The Albany Diocese agreed to $148 million covering 186 survivors in March, and the Diocese of Ogdensburg reached a $45 million agreement in May, bringing five New York dioceses into civil resolution.
Reviewed by Survivor Justice Alliance · Updated 2026-06-25
Sources: Spectrum Local News, March and May 2026. Figures reflect announced settlement terms pending final bankruptcy court approval.
In March 2026, the Albany Diocese and representatives for 186 survivors of clergy sexual abuse reached a $148 million settlement within the diocese's Chapter 11 bankruptcy proceedings. The diocese entered bankruptcy in 2023, and the agreement is described as a critical step toward the institution's formal exit from Chapter 11.
Albany is now the fifth New York diocese to reach civil resolution with abuse survivors. Prior dioceses, including Syracuse, Buffalo, Rochester, and Rockville Center, each completed similar proceedings in earlier years. The current bishop, who assumed office in October 2025, acknowledged that a financial settlement cannot undo the harm caused to survivors while affirming the diocese's obligation to confront its institutional failures.

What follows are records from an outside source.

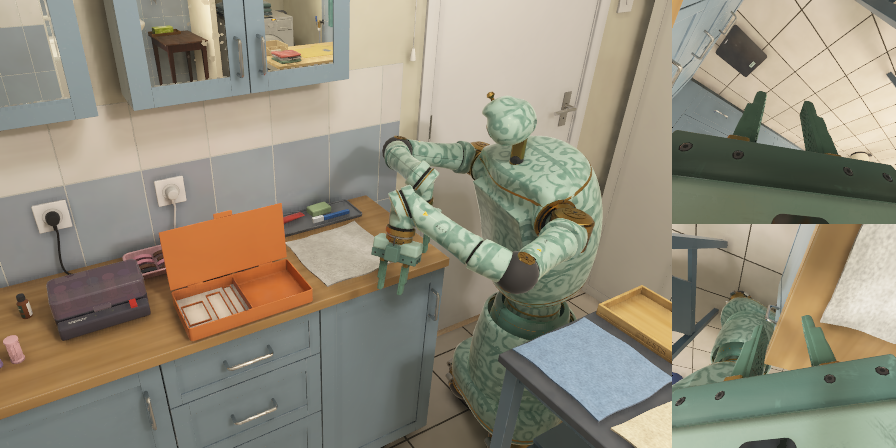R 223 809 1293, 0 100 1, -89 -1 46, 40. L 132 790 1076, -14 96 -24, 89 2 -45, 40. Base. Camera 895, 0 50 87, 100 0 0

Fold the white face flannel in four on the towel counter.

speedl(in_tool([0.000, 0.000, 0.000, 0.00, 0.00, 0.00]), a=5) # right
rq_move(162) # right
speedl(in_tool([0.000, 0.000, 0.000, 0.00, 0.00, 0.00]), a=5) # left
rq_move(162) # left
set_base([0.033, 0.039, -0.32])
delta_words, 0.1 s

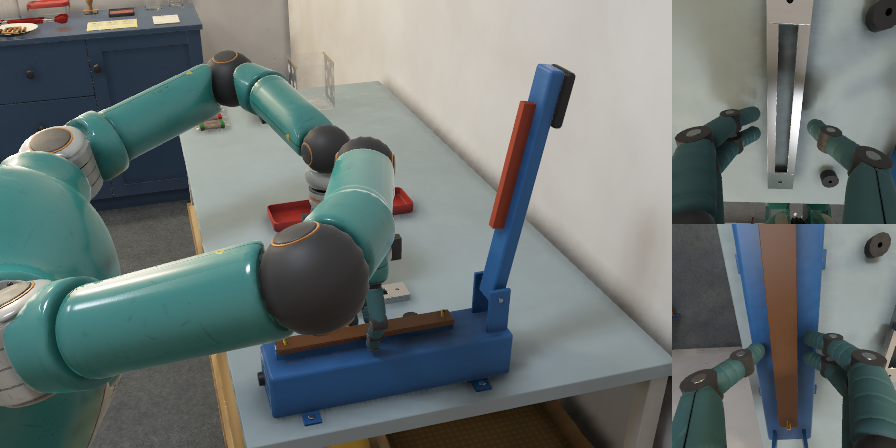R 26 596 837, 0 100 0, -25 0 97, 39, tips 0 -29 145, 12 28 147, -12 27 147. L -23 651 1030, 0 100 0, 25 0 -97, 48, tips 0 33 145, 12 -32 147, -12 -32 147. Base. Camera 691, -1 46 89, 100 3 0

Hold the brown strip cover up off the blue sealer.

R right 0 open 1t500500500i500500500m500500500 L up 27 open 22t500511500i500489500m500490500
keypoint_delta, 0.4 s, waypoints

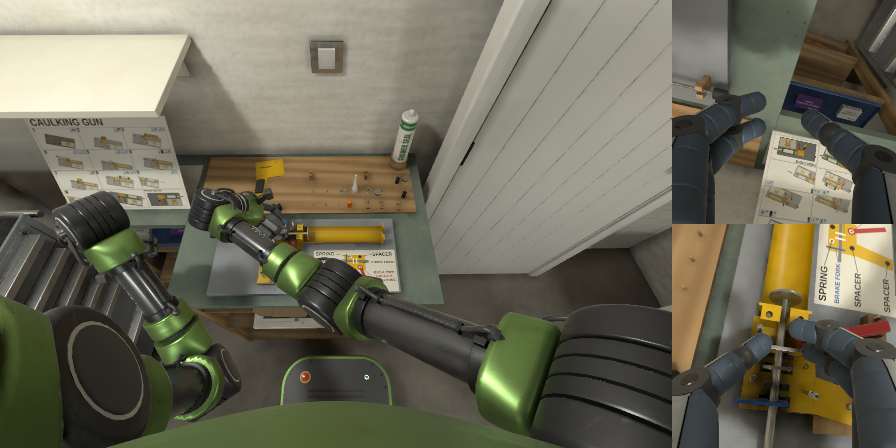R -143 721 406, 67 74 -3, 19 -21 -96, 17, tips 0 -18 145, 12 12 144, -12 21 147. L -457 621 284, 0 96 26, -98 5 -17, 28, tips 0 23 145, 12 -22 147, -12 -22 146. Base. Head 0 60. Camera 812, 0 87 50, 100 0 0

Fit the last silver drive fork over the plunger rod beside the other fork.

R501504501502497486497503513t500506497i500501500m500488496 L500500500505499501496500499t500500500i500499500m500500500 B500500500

Final distribution of funds requires both bankruptcy court approval and a formal vote by survivors who have filed claims. Alongside the monetary terms, the diocese and survivor advocates continue discussions about mandatory disclosure of information on clergy with credible abuse allegations.
The Diocese of Ogdensburg announced a $45 million settlement in May 2026, resolving 125 abuse claims filed within its Chapter 11 case. The diocese entered bankruptcy reorganization in July 2023. Like the Albany agreement, this settlement is a negotiated first step that must proceed through formal plan confirmation before any survivors receive payment.
Settlement contributions draw from the diocese, its parishes, and affiliated entities. Survivor representatives and the diocese continue separate negotiations over public disclosure of accused clergy records and adoption of stronger child protection standards.
An attorney representing survivors in the Ogdensburg case stated the settlement was "a testament to the survivors' courage and unwavering demand for reckoning," reflecting the sustained pressure survivors maintained throughout years of proceedings.
The settlements in Albany and Ogdensburg reflect the continuing role of civil bankruptcy proceedings as a mechanism for institutional accountability. New York's Child Victims Act, enacted in 2019, created the legal conditions that allowed thousands of previously time-barred claims to be filed. Those filings directly produced the wave of diocesan Chapter 11 proceedings now resolving across the state.
Nationally, Catholic dioceses have collectively paid more than $5 billion in abuse-related settlements and legal fees since the scope of institutional clergy abuse entered public record. These proceedings demonstrate that civil courts, combined with legislative reform, can produce meaningful accountability even decades after the underlying abuse occurred. This page is for informational purposes only and does not constitute legal advice. The Survivor Justice Alliance is an attorney referral network, not a law firm.
For survivors monitoring either case, the announcement of a settlement figure is only the beginning. Bankruptcy plan confirmation requires a court hearing, creditor approval, and a survivor vote. After confirmation, a claims administrator reviews each individual submission to determine an appropriate allocation. This process can extend for months beyond the initial announcement.
Survivors who have filed claims should remain in close contact with their legal counsel. Those who believe they may qualify but have not yet filed should be aware that each bankruptcy case imposes its own claim deadlines, and those deadlines are generally not extended retroactively.
Civil settlements in Chapter 11 clergy abuse bankruptcies follow a structured multi-step legal process. Understanding that process helps survivors and their advocates track where any given case stands.
The Survivor Justice Alliance is an attorney alliance and advocacy organization, not a law firm; nothing here is legal advice. Attorney advertising. Referrals and consultations are free, and alliance attorneys work on contingency. Support is available 24/7 at the RAINN hotline, 800-656-4673.
The Albany Diocese reached a $148 million settlement in March 2026, covering 186 survivors of clergy sexual abuse. The agreement requires bankruptcy court approval and a survivor vote before funds are distributed.
After the diocese and survivor representatives agree on a settlement fund, a bankruptcy judge must confirm the plan and survivors must vote to accept it. A claims administrator then reviews each individual case and determines the distribution amount before payments are made.
As of May 2026, the $45 million agreement is a negotiated first step. It must proceed through bankruptcy court confirmation and survivor approval before individual claims are paid. Ongoing negotiations also address clergy disclosure and child protection reforms.
As of 2026, five New York dioceses have reached settlements with survivors: Syracuse, Buffalo, Rochester, Rockville Center, and Albany. The Diocese of Ogdensburg is actively progressing through a similar proceeding.